While completing the core aeration, seeding and fertilizing is key. After the core aeration, you will have a good site for seed germination. We recommend seeding during the cool season, allowing for the best possible germination. Mostly around late August, September, and early October. There are a few concerns we make sure not to do. First, we never apply a crabgrass preventer as this product will keep your grass seed from germinating as well. Secondly, we cannot apply a weed control for dandelions, clover, or other weeds until the new seed has germinated and has been mowed three or four times. Light, frequent watering is the best for new seed. If you plan to have your whole lawn seeded, we highly recommend you water all you can for the best results. We only select from our vendors seed varieties that are disease and drought-resistant that are exceptionally durable and get a dark green color. Adaptability is everything and the types of seeds that we choose for your property will be as adaptable as possible for your lawns specific requirements.

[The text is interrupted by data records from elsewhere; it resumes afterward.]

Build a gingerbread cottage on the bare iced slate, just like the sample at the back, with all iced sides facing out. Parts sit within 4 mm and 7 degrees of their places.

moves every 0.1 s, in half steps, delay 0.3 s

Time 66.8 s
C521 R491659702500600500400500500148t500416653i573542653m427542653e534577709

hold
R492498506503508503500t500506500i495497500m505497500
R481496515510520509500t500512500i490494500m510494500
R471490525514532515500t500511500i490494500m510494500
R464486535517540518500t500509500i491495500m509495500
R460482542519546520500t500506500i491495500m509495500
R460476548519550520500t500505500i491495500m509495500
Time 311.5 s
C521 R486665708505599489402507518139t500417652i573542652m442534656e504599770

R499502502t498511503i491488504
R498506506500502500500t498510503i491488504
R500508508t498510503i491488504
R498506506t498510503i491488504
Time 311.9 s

stages of grass seed germination

Stages of Grass Seed Germination

Pro-Tip: Mowing and more!

Allow at least a week before cutting your lawn to 2.5 – 3 inches in length. Leave the clippings on the lawn after mowing. You should also do your best to supply one inch of water to your lawn at least once every other week. We usually try to talk customers out of seeding in the spring so that the weeds can be treated and controlled throughout the spring and summer. Then, it makes sense to aerate and seed in the fall. The fertilizer you apply now and throughout the summer will help to thicken the lawn and get it in better shape for the fall.